Describe the process of Intravascular hemolysis.
- Intravascular hemolysis results from the rupture or lysis of red blood cells within the circulation, i.e. the red cells are lysing in vivo.
- The rupture of the RBC membrane releases free Hb. Excess Hb dimers in the plasma will cause a Hemoglobinemia.
- Free Hb in the circulation will bind to haptoglobins which will either:
1. Become phagocytosed by macrophages and release heme which become unconjugated bilirubin which will travel to the liver for conjugation and excretion in the bile.
2. Become saturated and travel to the liver where the complex is broken down into Heme, globins, and Fe.

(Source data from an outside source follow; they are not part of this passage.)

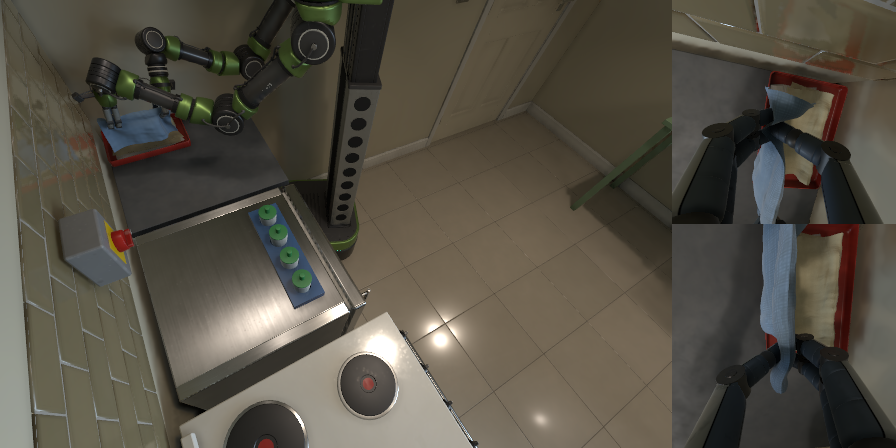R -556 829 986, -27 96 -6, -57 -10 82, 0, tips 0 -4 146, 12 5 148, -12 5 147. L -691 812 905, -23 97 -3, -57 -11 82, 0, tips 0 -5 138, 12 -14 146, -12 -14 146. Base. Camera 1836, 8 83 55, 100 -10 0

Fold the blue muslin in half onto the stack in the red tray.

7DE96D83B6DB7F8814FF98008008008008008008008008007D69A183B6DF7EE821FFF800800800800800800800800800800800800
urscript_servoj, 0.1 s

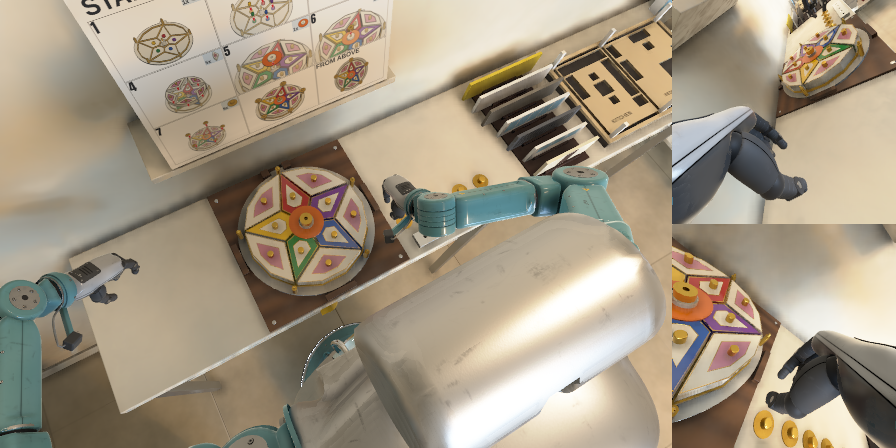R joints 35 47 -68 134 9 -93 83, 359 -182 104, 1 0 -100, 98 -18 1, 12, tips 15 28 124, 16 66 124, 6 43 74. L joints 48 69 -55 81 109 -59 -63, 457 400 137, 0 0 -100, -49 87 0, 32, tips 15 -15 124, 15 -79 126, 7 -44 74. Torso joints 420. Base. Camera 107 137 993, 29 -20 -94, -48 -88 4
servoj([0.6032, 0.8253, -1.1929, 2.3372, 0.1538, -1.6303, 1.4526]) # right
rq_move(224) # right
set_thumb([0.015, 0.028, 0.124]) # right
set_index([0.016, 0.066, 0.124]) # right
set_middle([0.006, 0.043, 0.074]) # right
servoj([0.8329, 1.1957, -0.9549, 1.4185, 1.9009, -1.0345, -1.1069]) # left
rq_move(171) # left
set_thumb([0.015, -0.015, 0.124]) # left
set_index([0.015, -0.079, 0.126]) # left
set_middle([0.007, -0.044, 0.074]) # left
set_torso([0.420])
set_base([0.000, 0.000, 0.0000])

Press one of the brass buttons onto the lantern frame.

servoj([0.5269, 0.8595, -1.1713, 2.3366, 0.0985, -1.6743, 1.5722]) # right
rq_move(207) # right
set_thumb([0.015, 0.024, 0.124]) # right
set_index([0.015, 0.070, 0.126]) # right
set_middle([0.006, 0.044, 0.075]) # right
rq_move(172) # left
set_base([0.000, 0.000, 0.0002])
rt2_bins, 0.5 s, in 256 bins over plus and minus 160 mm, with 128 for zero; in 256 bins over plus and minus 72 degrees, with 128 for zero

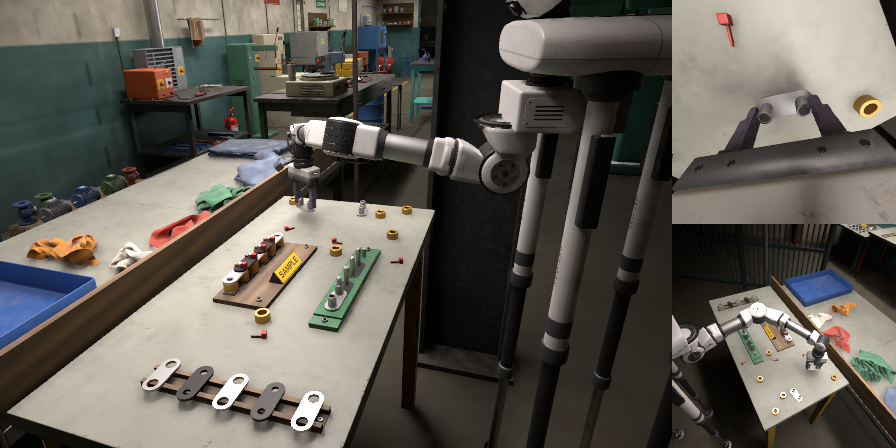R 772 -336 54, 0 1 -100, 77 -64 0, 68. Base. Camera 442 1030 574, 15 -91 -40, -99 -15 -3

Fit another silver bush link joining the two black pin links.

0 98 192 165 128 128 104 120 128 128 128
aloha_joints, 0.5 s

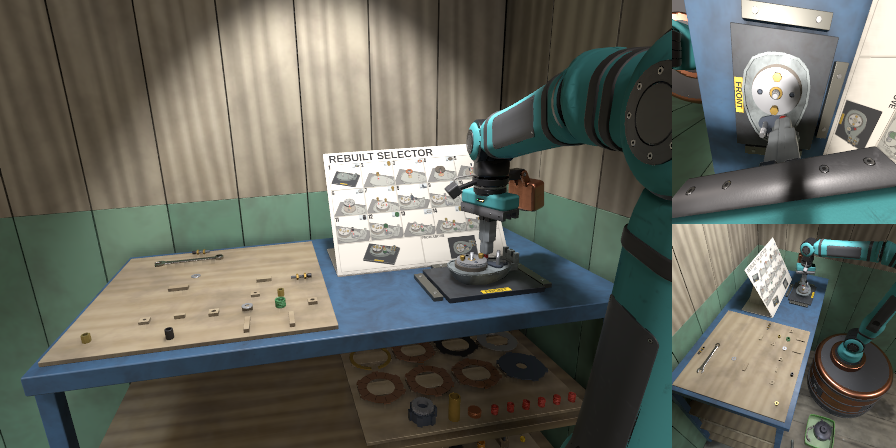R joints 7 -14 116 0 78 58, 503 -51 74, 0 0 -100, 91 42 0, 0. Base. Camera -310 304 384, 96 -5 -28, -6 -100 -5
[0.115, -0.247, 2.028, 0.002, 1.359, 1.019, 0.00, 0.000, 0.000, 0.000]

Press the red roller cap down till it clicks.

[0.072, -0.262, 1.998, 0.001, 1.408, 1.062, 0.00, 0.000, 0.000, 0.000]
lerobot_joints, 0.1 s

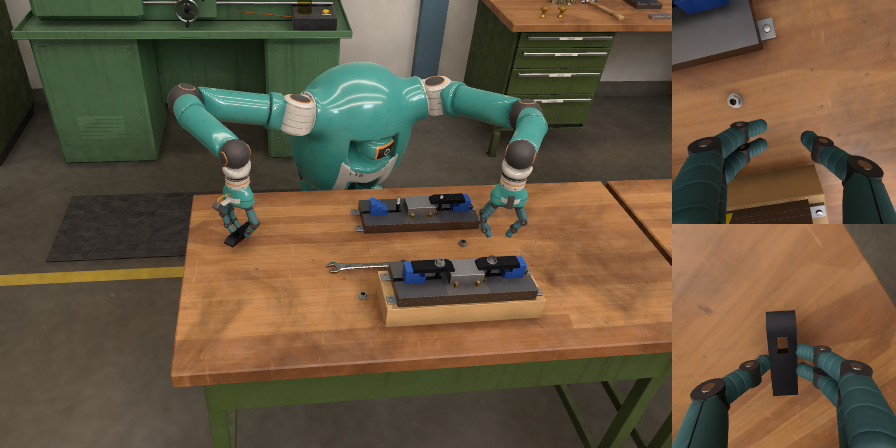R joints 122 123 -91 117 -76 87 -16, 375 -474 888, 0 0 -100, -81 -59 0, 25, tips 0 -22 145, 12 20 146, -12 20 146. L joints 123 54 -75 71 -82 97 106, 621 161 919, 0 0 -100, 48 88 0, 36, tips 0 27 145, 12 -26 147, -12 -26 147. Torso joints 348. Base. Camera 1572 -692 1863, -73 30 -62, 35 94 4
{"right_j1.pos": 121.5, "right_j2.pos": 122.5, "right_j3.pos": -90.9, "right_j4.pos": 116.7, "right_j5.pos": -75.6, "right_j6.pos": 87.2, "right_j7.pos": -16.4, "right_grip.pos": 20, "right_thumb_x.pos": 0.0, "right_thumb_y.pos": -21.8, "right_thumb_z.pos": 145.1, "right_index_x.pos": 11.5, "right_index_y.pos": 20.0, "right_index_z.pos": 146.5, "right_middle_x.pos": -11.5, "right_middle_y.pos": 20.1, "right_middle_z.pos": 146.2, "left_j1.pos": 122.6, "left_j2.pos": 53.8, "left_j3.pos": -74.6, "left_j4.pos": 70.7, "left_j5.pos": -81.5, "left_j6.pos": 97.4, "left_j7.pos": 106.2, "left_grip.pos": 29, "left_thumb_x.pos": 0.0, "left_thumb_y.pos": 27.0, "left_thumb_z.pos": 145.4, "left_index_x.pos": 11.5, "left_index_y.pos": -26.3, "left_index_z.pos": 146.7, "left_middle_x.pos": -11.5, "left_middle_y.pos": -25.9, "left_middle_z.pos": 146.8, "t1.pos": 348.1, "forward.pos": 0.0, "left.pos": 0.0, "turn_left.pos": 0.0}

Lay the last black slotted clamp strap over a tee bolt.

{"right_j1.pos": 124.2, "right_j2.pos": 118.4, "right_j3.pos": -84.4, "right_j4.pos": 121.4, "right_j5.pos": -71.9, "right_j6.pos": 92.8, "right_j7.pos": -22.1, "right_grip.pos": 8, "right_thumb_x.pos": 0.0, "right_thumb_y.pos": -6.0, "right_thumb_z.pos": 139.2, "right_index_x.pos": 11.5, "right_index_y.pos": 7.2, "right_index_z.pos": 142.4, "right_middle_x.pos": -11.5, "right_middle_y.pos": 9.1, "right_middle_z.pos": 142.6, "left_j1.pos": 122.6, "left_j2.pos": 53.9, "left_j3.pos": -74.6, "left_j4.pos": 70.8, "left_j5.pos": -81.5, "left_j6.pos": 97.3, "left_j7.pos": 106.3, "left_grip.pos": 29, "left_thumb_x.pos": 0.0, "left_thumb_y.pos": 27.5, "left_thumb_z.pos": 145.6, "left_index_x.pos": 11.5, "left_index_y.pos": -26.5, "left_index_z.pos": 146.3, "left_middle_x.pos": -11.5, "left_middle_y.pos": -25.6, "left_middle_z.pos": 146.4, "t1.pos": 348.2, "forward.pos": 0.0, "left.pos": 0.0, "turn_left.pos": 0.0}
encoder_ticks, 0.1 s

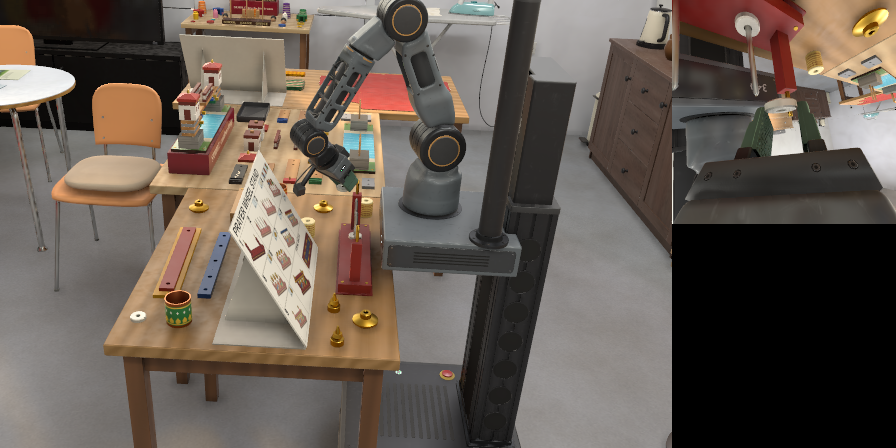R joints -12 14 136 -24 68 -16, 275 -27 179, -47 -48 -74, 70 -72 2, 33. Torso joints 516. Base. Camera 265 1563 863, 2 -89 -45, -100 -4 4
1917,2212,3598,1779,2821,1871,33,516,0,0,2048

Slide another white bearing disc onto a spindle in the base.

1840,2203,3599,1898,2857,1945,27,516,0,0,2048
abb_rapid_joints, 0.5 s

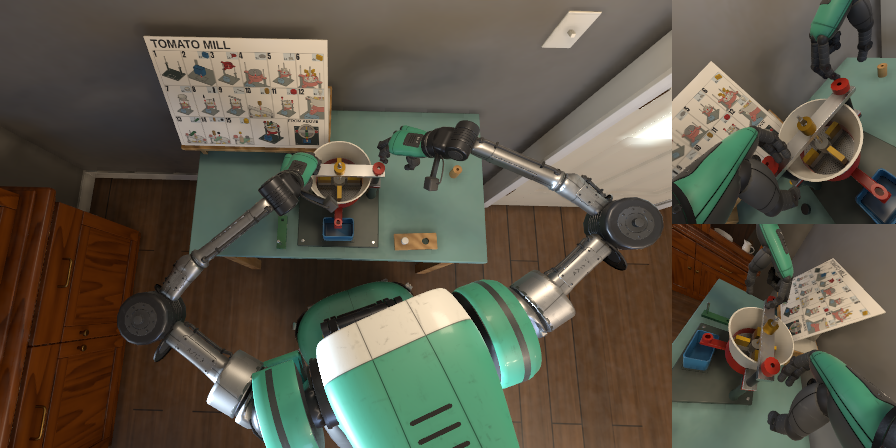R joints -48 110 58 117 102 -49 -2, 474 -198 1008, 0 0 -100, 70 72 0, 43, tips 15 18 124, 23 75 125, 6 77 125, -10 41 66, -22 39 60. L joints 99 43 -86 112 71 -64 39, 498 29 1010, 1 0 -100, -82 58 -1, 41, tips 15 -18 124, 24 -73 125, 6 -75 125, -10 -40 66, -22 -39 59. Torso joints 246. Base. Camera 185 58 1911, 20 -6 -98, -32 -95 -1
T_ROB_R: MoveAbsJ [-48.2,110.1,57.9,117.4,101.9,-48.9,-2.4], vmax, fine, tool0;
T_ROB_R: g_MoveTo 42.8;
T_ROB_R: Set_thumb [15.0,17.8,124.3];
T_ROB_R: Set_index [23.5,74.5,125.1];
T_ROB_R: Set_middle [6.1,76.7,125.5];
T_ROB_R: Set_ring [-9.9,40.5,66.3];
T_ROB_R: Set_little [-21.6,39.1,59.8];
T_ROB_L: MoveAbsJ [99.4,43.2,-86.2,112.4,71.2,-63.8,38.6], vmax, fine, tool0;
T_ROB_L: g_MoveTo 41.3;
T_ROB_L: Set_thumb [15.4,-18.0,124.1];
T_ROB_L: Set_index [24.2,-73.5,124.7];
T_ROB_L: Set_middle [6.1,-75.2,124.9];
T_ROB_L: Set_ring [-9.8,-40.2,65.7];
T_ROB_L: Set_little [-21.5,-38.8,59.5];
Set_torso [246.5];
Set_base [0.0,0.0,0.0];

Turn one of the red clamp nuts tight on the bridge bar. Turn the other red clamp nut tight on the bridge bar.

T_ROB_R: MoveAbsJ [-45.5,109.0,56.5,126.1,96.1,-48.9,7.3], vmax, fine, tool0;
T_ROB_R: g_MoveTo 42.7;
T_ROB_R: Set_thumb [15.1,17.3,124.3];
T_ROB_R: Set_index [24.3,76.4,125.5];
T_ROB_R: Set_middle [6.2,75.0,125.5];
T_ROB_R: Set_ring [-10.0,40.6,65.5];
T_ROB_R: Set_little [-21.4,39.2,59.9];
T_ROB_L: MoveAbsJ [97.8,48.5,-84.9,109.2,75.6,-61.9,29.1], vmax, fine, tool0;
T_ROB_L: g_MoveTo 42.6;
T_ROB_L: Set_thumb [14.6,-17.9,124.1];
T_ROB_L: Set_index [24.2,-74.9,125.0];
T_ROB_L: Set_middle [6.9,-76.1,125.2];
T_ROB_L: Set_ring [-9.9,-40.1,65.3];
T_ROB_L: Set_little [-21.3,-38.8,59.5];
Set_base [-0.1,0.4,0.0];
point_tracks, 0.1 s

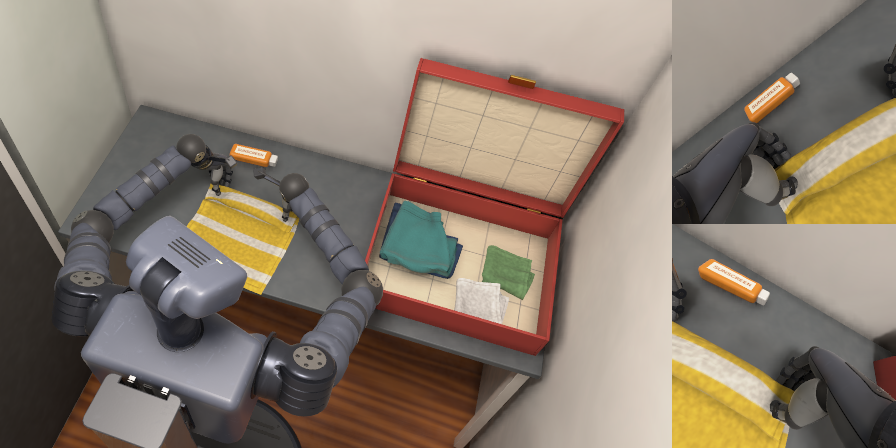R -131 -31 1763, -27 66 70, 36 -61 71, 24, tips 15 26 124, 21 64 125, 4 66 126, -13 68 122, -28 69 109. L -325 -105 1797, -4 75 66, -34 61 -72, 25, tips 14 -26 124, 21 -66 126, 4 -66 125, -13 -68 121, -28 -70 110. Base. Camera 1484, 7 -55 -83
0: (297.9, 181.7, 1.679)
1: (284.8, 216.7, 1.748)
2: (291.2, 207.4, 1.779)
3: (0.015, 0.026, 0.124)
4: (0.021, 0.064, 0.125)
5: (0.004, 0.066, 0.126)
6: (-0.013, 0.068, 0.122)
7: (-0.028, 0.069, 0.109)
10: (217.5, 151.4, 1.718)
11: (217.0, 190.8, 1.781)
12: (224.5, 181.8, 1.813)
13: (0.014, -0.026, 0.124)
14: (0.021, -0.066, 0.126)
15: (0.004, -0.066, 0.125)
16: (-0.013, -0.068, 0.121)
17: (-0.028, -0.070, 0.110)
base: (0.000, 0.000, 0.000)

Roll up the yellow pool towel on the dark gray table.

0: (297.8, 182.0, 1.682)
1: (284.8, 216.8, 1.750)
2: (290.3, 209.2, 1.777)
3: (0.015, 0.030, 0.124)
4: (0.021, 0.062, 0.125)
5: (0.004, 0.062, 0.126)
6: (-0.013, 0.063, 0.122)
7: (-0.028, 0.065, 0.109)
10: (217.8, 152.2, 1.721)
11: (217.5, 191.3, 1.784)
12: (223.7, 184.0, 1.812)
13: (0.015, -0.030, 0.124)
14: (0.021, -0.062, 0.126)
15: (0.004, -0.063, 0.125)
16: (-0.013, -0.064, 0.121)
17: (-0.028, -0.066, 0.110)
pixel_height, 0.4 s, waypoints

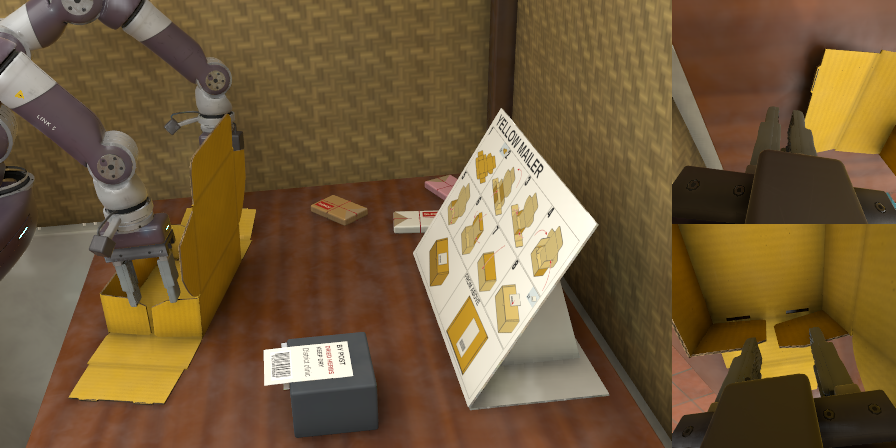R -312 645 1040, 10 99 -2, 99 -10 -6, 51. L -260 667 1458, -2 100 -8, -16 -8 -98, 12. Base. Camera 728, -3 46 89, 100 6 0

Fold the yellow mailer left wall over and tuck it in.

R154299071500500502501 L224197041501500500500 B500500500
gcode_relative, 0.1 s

Fe is recycled, heme becomes conjugated, and globins are broken down into AA for protein synthesis. - Excess Hb Dimers in the blood (not bound to haptoglobins) will either:
1. Will cause a hemoglobinemia in the blood.
or
2. will travel to the kidneys causing a hemoglobinuria. Hemoglobin in the kidneys is toxic and cause a “Toxic Nephrosis”
What are the four acquired causes of Hemolytic anemia?
- Toxic (oxidative compounds)
- Infectous agents
- Fragmentation (trauma)
- Immune-mediated.
What are inherited causes of hemolytic anemia?
Rare.
- Phosphofructokinase deficiency in spring spaneils.
- Pyruvate kinase deficiency in Basenjis.